[FTP attack] FileZilla FTP server under attack

[Vfo]

Hi.

 

I have a small FileZilla FTP running for familymembers to backup offsite (they have one too for my stuff) just in case.

We've had them running for 8 years or so without any issues. We barely use them.

Today a lot of attempted traffic caught my eye, and it looks like it's being attacked.
I don't think anything got through, but I'm not sure what I should do.

Any recommendations? I wouldn't want to limit access to only a few select addresses since we sometimes get new IPs and even use our phones if we need something randomly.

 

Thank you for your input.

https://pastebin.com/xmc2R3G2

 

*Replaced the host name IP with "serverIP:port" to avoid people 'checking it out'.

[Electronics Wizardy]

First of all, don't use ftp, it is very not secure. There is plain text password flying about, stay away.

 

Use something like scp or sshfs, much more secure and harder to get into.

[suom1_embark]

You could always limit it to larger networks than specific addresses but less than whole internet. 
For instance if you're a AT&T customer you could then whitelist the networks that AT&T announces to internet. These networks can be found on websites like https://bgp.he.net 

 

I would however advice you as previous poster, do not use FTP (without SSL/TLS). 

[Vfo]

Thank you both for your advice.

 

The security isn't extremely important since it's just weekly backups in multiple different locations.

We've had it for 8 years without a problem.

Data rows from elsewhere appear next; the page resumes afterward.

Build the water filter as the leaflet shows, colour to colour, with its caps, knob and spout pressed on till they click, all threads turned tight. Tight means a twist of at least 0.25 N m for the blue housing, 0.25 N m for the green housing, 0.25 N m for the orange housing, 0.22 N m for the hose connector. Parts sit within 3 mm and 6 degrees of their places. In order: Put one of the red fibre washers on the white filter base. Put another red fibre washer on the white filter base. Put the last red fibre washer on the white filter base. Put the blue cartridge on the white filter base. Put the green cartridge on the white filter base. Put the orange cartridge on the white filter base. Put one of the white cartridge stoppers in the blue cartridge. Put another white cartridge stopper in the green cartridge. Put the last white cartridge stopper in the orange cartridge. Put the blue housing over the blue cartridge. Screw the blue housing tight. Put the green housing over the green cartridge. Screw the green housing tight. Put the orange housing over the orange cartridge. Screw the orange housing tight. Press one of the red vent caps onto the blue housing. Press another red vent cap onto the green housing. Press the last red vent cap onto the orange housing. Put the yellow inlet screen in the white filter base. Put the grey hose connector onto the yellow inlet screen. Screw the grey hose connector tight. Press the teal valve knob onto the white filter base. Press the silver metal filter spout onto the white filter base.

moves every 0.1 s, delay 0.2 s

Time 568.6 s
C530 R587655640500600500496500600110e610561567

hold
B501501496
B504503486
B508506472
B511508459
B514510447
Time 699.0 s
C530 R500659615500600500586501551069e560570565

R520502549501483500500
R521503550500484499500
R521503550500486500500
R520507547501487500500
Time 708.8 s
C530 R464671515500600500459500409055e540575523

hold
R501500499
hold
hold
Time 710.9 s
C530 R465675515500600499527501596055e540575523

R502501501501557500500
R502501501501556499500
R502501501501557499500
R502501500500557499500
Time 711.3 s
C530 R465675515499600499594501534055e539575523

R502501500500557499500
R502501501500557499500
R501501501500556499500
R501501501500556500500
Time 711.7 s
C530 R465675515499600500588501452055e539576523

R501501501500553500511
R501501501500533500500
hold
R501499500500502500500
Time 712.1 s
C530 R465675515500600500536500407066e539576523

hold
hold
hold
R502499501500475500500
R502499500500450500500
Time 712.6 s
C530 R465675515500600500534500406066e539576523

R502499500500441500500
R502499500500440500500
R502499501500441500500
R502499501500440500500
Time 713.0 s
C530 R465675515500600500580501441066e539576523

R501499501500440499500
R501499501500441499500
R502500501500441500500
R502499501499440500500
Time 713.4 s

Getting a certificate on FTP seemed difficult, so we never bothered.

 

The attacks are still going on, but it's the same commands being tried over and over again from 500+ IPs, and it all comes up as unrecognized commands.

 

 

SSHFS looks interesting and might be more userfriendly for our parents with a mounted drive.

 

We don't use the same passwords for the FTP as anything else. It's all 16 character random generated passwords.

From the commands they're trying to get through, I don't even think they want the passwords, but rather infect it to become a zombie or something.

That's probably the same reason they have 500+ IPs acting instantly as soon as I block one. I have blocked 438 IPs so far, from all over the world, and they pop up as fast as I can click them.

 

I'll look into the mounted drive options next week probably.

 

Thank you for your suggestions and help!

[Falconevo]

You have the FTP port open to the public, it will be scanned, prodded and poked by all sorts of tools from all over the world.  This is absolutely normal for any service that is open to the public, expect it to get probed and exploited should an exploit be available for the software version you are running.

 

I wouldn't personally recommend using FTP as it's not very secure, but it also depends how much you care about the content being sent over it.  I would also look in to locking down the firewall rules to per IP (if static) if dynamic per DNS value and use a service such as no-ip to run a dynamic DNS service on the dynamic IP provided by the ISPs.